A description of how DBRS Morningstar considers ESG factors within the DBRS Morningstar analytical framework can be found in the DBRS Morningstar Criteria: Approach to Environmental, Social, and Governance Risk Factors in Credit Ratings (May 17, 2022) at https://www.dbrsmorningstar.com/research/396929/dbrs-morningstar-criteria-approach-to-environmental-social-and-governance-risk-factors-in-credit-ratings.

Notes:
All figures are in Canadian dollars unless otherwise noted.

DBRS Morningstar applied the following principal methodology: Global Methodology for Rating Public-Private Partnerships (https://www.dbrsmorningstar.com/research/402155; August 30, 2022).

The credit rating methodologies used in the analysis of this transaction can be found at: https://www.dbrsmorningstar.com/about/methodologies.

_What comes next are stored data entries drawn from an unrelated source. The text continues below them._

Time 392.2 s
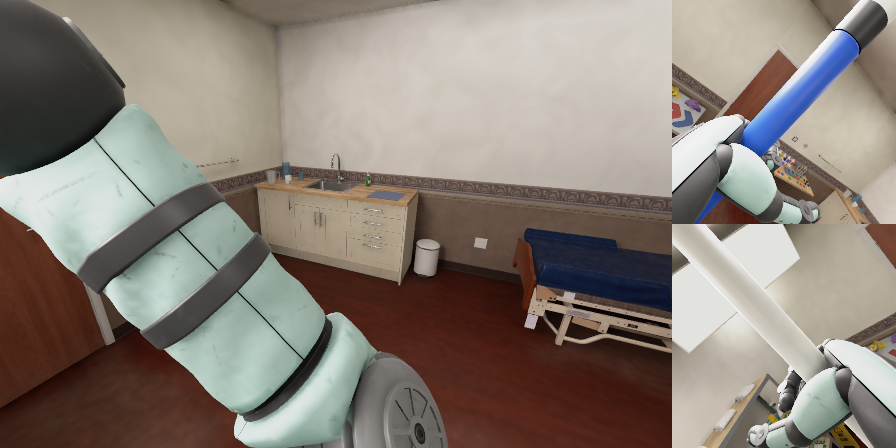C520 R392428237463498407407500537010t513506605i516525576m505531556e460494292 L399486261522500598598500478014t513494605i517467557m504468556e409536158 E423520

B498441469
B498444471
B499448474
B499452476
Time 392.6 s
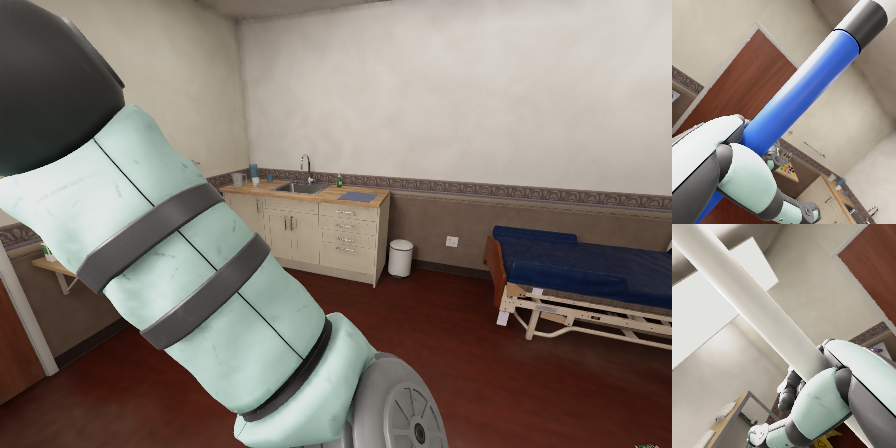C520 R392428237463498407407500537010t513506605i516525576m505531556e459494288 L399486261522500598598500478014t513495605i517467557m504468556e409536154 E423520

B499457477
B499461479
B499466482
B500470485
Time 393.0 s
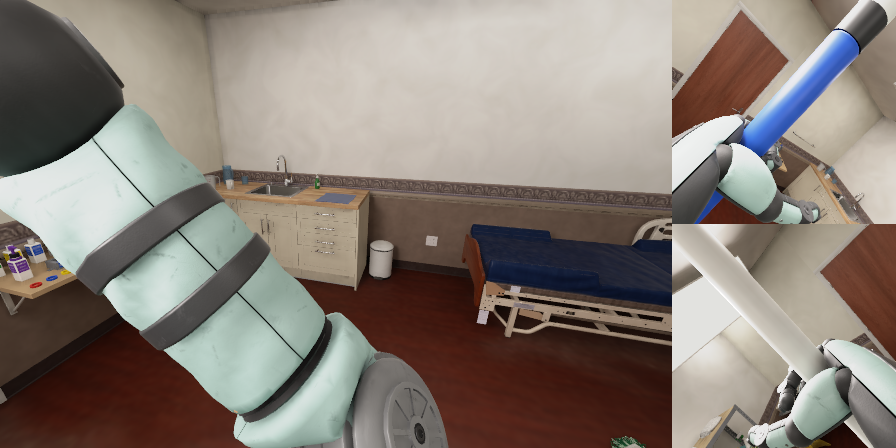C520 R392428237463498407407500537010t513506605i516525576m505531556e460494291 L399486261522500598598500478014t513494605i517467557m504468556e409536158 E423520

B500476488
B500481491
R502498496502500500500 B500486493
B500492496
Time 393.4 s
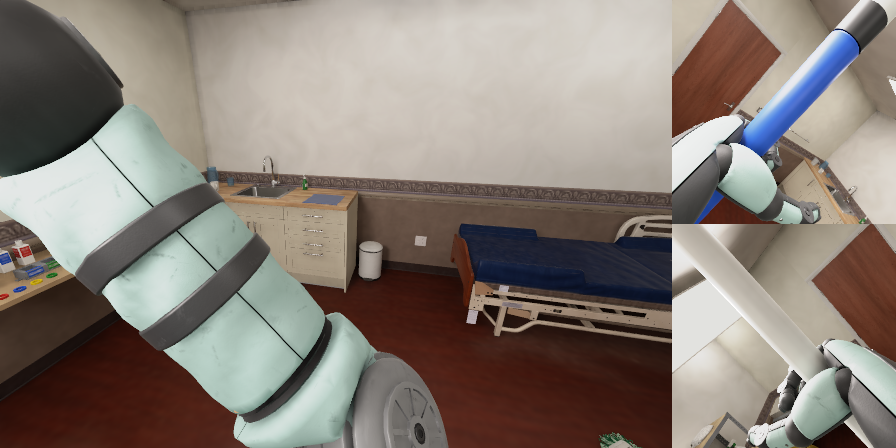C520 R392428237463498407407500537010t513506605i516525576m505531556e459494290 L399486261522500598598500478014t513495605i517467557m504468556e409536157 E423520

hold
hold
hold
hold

A description of how DBRS Morningstar analyzes corporate finance transactions and how the methodologies are collectively applied can be found at: https://www.dbrsmorningstar.com/research/397223/interplay-of-global-corporate-finance-rating-methodologies-when-analyzing-corporate-finance-transactions.

The related regulatory disclosures pursuant to the National Instrument 25-101 Designated Rating Organizations are hereby incorporated by reference and can be found by clicking on the link under Related Documents or by contacting us at [email protected].

The rating was initiated at the request of the rated entity.

The rated entity or its related entities did participate in the rating process for this rating action.

DBRS Morningstar had access to the accounts, management, and other relevant internal documents of the rated entity or its related entities in connection with this rating action.

This is a solicited credit rating.

The conditions that lead to the assignment of a Negative or Positive trend are generally resolved within a 12-month period. DBRS Morningstar trends and ratings are under regular surveillance.